5 of 7Image
Fedora 20 (Heisenbug) KDE Netbook Desktop
This is the KDE Netbook desktop on Fedora 20. As I have said so many times before, I just love this desktop on my netbook systems.
Everything is laid out very simply, choices are clear and easy, favourites are right there at the top, the search bar is obvious, and there is a graphic (icon) two-level hierarchical menu. When you use the search function, whatever matches is shown graphically in the menu area.
New windows automatically start full-screen, and window controls are contained in the top panel, so the window gets the most screen area possible. The top panel also includes an "active window" selector, or you can un-maximise windows and work with several on the screen at once. There is also a second page (Page One) which contains live feeds for News/Weather/Chat and such. It's just plain good.
I don't want to take too much of a dig at Ubuntu, but when I compare this to Unity, with its seemingly endless column of baffling icons down the side of the screen, and the window controls only sometimes included in the top panel, and even then only sometimes visible, and even then on the "wrong" (left) side of the panel/window... well, I just don't get it.
The actual content of this version is identical to the previously described standard KDE desktop — this is not a different spin or different installation, it is only a different selection in the KDE System Settings / Workspace Behavior.
This is the Fedora Xfce spin.
The first thing I noticed about it was that it does not include the Whisker Menu that is becoming popular with a lot of other Xfce distributions. The philosophy here seems to be about the same as I explained for the KDE spin - if you want Xfce, you get Xfce, and if you want more on top of that, it's easy enough for you to add it.
The second thing that I noticed was that the content of the Xfce panels has been grouped in the way that I have always preferred it on my netbooks. Large items with incorporated text are in the top panel, which spans the entire display; more compact items, strictly graphic icons with no text, are in the bottom panel and it is set to minimal size and auto-expands as necessary when items are added.
In the screenshot above, I have gone one step further and changed the icon panel to vertical orientation, and moved it to the side of the screen. Netbooks have limited display area (that's one of the things that makes them netbooks, duh), they have more horizontal space than vertical, and users tend to feel "cramped" or "limited" vertically rather than horizontally, so why not make the best possible use of the screen, give up horizontal space for the panels rather than vertical space. Of course, the other thing I always do is auto-hide both panels, so they are not always consuming so much screen space.
I also made a couple of other changes to the default Xfce desktop. First, I don't display desktop icons for removable filesystems. This is a preference that is driven by my specific situation, because my systems tend to have anywhere from five to fifteen disk partitions (for other Linux installations), and that makes for a very cluttered desktop, which I really don't like.
However, this means that I don't get desktop icons when I plug in USB sticks and such, so my second change is to add the mounted devices icon to one (or both) of the panels, so that I can still easily unmount/eject USB devices.

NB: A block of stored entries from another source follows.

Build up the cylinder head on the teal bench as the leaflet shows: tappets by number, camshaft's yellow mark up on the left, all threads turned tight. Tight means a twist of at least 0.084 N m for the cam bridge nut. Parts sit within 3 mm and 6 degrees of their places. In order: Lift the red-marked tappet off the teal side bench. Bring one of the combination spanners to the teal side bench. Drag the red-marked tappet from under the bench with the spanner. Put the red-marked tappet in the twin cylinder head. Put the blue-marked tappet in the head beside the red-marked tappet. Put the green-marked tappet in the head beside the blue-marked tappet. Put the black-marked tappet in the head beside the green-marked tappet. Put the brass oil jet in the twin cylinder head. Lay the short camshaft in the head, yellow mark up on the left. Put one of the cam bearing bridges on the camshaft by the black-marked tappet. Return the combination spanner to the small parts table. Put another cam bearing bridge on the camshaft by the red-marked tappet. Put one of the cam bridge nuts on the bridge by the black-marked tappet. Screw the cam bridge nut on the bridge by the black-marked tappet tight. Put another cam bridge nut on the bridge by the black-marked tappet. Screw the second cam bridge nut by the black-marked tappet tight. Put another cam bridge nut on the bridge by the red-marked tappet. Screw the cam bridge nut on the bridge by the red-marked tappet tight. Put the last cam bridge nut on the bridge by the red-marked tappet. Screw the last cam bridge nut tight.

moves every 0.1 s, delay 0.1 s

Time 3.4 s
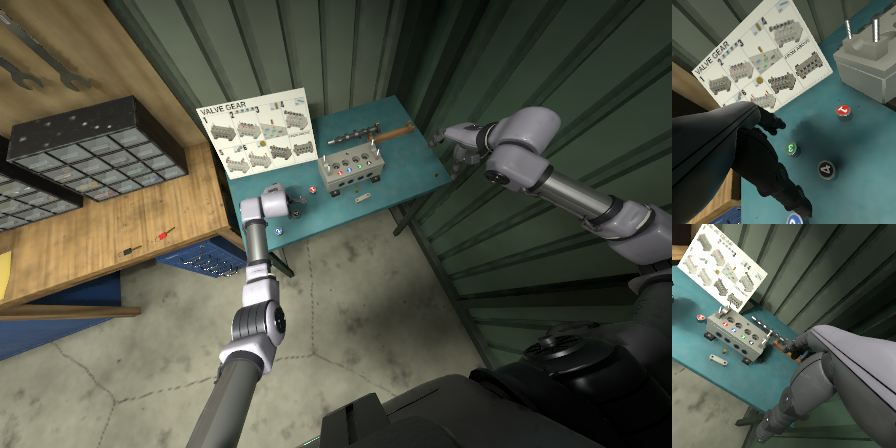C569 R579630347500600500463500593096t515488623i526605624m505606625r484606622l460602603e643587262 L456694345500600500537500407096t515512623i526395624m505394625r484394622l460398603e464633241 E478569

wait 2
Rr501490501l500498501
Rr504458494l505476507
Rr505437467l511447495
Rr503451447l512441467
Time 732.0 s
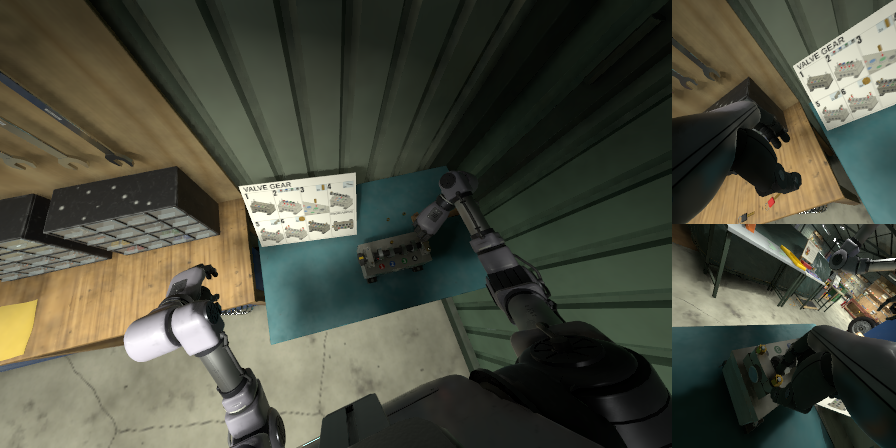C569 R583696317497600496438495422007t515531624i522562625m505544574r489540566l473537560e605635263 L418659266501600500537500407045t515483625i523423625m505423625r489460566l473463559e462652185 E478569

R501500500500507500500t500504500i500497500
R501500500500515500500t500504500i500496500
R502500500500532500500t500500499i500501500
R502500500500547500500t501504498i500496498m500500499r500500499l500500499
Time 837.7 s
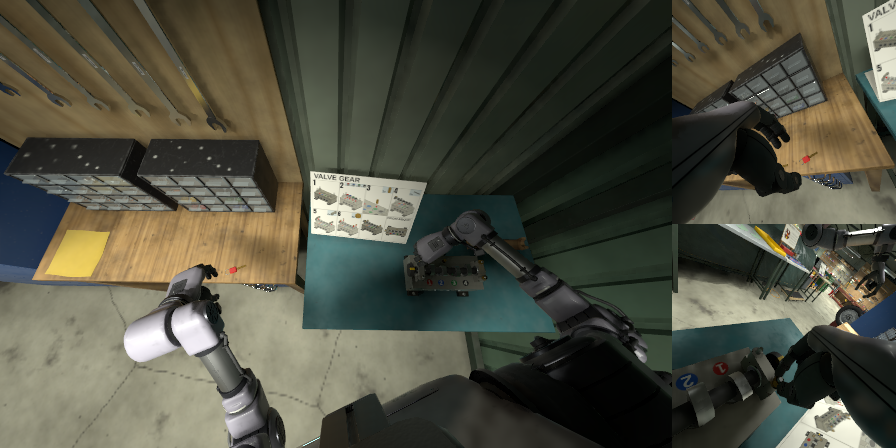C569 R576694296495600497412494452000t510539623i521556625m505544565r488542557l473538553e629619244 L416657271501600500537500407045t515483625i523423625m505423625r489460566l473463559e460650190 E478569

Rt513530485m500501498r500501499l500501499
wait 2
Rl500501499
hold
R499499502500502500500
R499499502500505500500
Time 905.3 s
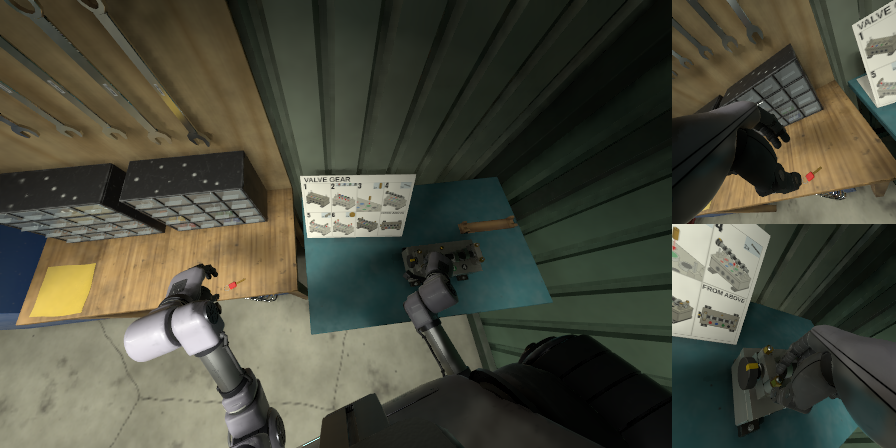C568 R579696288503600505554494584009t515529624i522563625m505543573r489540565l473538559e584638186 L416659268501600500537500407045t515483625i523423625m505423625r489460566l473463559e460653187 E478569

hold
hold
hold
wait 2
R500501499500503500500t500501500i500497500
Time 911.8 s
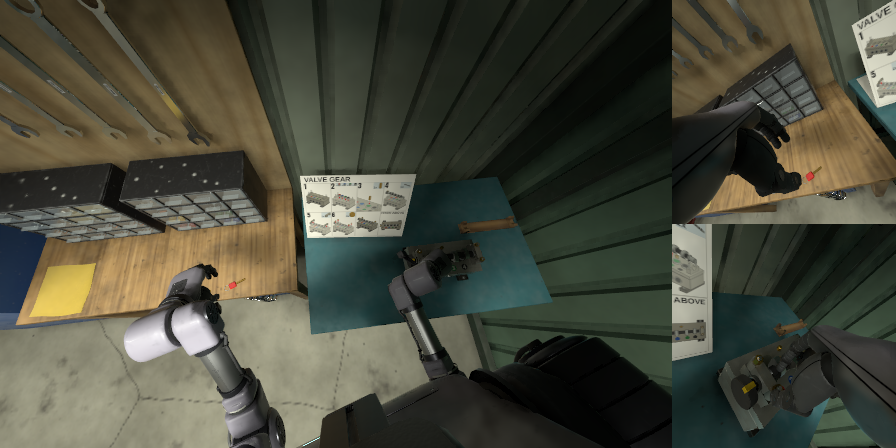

Third, I add a shutdown icon to the side (originally bottom) panel, because I don't want to have to remember which one has that when I want to shutdown or reboot.
Another useful functional difference with Xfce is that you can not only get to the menu hierarchy through the top panel Applications Menu button, you can get the same thing by right-clicking on the desktop background, as shown in the screenshot above.
As for the specific content of this spin, the focus is obviously on keeping everything small and light:
- Xfce 4.10
- Midori 0.5.5 (lightweight web browser)
- Claws Mail 3.9.2
- Abiword 3.0.0
- Pragha Music Player 188.8.131.52
- Parole Media Player 0.5.2
- Ristretto 0.6.3 (Image Viewer)
- Geany 1.23.1 (Editor/IDE)
- Yum Extender 3.0.13 (Software management)
- Thunar 1.6.3 (file manager)
That certainly fits with the "lightweight" philosophy, besides having minimal versions of pretty much everything, there's not even a spreadsheet or PDF viewer included in the base distribution! Of course you still have the option of adding what you want - LibreOffice, Firefox, PDF viewer, whatever, they're all available in the Yum Extender. So start with the base, and make what you want.
LXDE is another "lightweight" desktop, and like Xfce it has benefited from the recent turmoil in Linux desktops.
While Xfce has slowly added at least a few "bells and whistles", LXDE seems to have stayed much closer to its hard-core lightweight roots. I have loaded this version on my Samsung N150 Plus, and I can tell you first hand that even on that old and rather underpowered (by today's standards) netbook, LXDE is still quite snappy. As with the other spins, the base distribution that Fedora has put together also respects the lightweight philosophy:
- Midori 0.5.5 (lightweight browser)
- Sylpheed 3.4.0b5
- Abiword 3.0.0
- Gnumeric 1.12.8
- LXMusic 0.4.4
- GPicView 0.2.1
- Yum Extender 3.0.13 (software management)
- PCmanFM 1.1.2 (file manager)
As always, you can add whatever else you might want via Yum Extender (or yum CLI of course).